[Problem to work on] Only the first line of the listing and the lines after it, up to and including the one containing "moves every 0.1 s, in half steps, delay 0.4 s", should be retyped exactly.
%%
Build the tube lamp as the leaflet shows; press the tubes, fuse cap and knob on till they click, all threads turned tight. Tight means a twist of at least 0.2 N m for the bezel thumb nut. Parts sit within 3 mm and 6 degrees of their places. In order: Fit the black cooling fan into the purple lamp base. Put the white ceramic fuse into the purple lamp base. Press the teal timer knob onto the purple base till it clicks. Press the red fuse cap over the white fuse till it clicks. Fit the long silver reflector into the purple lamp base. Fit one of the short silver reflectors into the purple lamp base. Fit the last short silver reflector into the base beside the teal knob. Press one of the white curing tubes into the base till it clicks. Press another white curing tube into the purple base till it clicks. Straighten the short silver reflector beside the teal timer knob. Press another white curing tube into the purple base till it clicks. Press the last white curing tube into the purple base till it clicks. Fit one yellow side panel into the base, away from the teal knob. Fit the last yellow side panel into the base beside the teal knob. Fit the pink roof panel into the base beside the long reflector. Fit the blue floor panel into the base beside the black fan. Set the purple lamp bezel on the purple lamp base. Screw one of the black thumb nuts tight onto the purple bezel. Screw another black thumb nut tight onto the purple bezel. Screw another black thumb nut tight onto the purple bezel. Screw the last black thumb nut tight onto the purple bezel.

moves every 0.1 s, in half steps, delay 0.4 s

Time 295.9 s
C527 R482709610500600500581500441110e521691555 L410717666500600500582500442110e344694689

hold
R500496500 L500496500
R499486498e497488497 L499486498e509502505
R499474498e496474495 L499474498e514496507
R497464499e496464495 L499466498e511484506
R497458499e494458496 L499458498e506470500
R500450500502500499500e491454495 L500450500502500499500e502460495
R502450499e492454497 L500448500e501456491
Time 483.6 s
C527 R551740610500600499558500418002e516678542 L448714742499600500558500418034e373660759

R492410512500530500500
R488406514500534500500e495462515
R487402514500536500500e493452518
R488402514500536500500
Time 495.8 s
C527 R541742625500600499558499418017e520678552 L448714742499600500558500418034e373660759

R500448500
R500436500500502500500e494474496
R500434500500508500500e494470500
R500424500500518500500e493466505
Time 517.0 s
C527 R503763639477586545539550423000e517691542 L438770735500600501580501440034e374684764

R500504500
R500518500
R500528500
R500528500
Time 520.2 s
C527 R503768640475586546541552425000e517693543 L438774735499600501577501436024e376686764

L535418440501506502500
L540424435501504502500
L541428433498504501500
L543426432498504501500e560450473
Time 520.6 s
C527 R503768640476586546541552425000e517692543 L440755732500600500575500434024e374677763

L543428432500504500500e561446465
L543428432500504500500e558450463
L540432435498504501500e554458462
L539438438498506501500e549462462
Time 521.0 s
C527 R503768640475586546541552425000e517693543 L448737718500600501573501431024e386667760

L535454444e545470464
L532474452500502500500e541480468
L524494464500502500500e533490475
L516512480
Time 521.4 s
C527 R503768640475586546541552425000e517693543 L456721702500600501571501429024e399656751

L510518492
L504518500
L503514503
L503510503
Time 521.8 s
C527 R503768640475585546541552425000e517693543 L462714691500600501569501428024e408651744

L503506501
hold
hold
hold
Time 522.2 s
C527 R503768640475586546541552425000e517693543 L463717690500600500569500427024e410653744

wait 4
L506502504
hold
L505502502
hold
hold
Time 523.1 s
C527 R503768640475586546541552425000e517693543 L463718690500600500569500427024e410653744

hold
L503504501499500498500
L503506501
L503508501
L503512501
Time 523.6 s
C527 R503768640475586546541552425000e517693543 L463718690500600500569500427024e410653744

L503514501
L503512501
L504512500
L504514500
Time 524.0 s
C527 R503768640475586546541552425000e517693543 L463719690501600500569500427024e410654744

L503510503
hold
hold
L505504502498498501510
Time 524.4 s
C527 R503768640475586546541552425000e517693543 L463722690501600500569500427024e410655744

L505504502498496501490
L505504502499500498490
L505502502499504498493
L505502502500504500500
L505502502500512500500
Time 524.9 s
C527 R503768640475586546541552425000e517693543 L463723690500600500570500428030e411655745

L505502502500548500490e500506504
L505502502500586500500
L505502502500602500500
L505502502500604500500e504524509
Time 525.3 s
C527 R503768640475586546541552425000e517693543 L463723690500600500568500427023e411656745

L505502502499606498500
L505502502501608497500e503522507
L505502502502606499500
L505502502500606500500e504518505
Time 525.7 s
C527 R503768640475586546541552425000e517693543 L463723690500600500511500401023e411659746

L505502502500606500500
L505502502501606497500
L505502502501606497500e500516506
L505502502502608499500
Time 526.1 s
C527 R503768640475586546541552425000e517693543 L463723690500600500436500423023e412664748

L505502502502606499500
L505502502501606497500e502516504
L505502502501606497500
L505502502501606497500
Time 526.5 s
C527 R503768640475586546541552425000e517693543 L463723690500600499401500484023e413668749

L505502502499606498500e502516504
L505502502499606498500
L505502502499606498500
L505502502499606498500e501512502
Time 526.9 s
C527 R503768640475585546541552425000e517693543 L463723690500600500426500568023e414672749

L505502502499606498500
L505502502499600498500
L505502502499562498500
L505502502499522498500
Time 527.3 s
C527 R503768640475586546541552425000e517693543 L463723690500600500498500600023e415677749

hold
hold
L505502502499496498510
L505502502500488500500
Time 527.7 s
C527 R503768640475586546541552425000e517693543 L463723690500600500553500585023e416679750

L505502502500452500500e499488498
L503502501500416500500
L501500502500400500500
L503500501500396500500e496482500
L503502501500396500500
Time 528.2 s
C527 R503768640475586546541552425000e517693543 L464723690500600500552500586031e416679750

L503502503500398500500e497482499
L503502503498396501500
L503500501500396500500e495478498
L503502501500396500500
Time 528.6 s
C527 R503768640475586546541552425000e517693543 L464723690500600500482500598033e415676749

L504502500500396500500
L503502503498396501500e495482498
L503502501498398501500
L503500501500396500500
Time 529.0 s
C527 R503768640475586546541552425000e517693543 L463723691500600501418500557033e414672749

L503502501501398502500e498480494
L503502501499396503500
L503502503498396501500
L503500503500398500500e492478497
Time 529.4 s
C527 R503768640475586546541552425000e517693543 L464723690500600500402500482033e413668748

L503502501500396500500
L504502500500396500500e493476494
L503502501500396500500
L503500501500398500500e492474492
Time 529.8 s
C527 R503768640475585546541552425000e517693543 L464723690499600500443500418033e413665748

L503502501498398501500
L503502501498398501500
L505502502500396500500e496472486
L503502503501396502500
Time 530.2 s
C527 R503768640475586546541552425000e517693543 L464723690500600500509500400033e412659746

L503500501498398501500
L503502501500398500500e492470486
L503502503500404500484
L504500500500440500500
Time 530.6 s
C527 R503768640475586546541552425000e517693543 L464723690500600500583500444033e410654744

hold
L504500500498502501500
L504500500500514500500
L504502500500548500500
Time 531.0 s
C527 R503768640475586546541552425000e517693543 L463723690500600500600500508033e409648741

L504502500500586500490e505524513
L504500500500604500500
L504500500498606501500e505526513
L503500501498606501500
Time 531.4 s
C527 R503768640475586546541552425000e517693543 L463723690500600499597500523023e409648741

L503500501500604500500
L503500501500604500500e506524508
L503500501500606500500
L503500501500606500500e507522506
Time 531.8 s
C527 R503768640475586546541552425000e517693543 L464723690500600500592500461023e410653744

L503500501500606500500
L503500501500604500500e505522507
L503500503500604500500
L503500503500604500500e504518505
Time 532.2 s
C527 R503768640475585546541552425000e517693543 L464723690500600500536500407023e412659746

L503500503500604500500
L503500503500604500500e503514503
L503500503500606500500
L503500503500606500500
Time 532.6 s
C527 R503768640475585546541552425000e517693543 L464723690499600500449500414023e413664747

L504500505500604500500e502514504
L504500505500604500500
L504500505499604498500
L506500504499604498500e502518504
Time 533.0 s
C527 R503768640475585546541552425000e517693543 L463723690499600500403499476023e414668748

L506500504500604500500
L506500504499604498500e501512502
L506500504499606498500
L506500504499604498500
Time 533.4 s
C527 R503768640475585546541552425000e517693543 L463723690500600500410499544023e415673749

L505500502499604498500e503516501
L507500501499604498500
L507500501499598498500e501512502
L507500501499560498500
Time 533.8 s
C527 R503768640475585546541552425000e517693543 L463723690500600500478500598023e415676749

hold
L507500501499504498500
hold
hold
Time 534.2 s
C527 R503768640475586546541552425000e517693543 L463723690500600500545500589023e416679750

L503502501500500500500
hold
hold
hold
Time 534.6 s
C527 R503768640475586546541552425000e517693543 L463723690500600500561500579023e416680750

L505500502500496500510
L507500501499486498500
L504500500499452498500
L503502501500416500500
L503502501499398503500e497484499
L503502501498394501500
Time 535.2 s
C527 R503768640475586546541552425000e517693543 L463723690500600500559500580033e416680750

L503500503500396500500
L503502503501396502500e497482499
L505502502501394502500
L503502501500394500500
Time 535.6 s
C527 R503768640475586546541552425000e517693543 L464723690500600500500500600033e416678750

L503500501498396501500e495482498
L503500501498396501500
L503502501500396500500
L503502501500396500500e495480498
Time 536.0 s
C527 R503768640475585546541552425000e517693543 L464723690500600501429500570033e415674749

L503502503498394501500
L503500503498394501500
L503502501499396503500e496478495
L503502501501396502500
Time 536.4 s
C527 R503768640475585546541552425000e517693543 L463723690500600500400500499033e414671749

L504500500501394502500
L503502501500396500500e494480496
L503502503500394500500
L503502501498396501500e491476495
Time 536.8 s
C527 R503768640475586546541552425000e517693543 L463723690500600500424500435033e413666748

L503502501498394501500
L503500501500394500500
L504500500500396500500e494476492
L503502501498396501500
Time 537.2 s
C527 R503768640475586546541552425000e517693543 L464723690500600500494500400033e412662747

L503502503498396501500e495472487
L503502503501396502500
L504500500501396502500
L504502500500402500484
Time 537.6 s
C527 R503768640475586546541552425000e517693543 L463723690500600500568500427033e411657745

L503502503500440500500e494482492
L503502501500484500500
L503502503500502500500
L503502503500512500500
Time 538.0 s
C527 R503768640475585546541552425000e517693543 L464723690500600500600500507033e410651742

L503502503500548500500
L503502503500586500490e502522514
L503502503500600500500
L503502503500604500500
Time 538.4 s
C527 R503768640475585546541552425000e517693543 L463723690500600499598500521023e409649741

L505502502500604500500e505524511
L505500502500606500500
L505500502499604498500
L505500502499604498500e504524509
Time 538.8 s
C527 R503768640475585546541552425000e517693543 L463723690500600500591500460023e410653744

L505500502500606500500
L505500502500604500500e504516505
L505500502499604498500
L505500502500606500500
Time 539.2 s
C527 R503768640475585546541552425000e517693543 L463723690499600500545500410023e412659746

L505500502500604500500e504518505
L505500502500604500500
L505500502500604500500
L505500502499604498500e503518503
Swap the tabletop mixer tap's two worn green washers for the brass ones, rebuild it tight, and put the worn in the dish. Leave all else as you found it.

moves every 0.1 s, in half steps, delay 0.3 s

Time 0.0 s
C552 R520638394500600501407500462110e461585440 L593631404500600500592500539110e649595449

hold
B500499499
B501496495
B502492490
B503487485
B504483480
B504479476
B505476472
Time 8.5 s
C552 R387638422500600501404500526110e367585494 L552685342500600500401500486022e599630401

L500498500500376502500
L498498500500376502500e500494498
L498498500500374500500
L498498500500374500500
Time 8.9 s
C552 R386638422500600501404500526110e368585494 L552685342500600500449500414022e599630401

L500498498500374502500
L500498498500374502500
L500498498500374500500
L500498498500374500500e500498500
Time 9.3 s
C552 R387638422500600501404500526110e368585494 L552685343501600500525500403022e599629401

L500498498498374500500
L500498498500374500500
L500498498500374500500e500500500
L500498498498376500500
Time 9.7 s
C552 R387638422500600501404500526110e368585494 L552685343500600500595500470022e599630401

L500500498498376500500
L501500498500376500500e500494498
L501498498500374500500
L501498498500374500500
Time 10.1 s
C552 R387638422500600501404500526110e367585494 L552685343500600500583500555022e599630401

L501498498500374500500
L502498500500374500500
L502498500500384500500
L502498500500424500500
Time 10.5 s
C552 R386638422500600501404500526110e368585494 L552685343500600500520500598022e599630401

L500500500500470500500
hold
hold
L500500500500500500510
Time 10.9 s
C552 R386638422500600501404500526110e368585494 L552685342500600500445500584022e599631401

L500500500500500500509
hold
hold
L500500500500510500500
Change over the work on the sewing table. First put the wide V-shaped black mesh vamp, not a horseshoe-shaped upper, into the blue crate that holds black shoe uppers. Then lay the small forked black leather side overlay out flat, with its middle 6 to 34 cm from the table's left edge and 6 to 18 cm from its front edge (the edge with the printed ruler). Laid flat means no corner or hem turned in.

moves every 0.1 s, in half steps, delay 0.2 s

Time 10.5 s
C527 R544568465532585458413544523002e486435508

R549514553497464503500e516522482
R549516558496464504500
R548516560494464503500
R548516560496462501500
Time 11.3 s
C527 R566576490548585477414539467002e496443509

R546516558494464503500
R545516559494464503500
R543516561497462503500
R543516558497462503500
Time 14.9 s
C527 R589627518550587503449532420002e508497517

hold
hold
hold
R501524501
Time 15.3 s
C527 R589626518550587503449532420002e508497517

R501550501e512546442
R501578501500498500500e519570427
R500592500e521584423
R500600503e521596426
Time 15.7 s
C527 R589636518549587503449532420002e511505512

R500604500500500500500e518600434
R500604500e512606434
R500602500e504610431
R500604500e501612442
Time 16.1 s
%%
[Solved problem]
Build the tube lamp as the leaflet shows; press the tubes, fuse cap and knob on till they click, all threads turned tight. Tight means a twist of at least 0.2 N m for the bezel thumb nut. Parts sit within 3 mm and 6 degrees of their places. In order: Fit the black cooling fan into the purple lamp base. Put the white ceramic fuse into the purple lamp base. Press the teal timer knob onto the purple base till it clicks. Press the red fuse cap over the white fuse till it clicks. Fit the long silver reflector into the purple lamp base. Fit one of the short silver reflectors into the purple lamp base. Fit the last short silver reflector into the base beside the teal knob. Press one of the white curing tubes into the base till it clicks. Press another white curing tube into the purple base till it clicks. Straighten the short silver reflector beside the teal timer knob. Press another white curing tube into the purple base till it clicks. Press the last white curing tube into the purple base till it clicks. Fit one yellow side panel into the base, away from the teal knob. Fit the last yellow side panel into the base beside the teal knob. Fit the pink roof panel into the base beside the long reflector. Fit the blue floor panel into the base beside the black fan. Set the purple lamp bezel on the purple lamp base. Screw one of the black thumb nuts tight onto the purple bezel. Screw another black thumb nut tight onto the purple bezel. Screw another black thumb nut tight onto the purple bezel. Screw the last black thumb nut tight onto the purple bezel.

moves every 0.1 s, in half steps, delay 0.4 s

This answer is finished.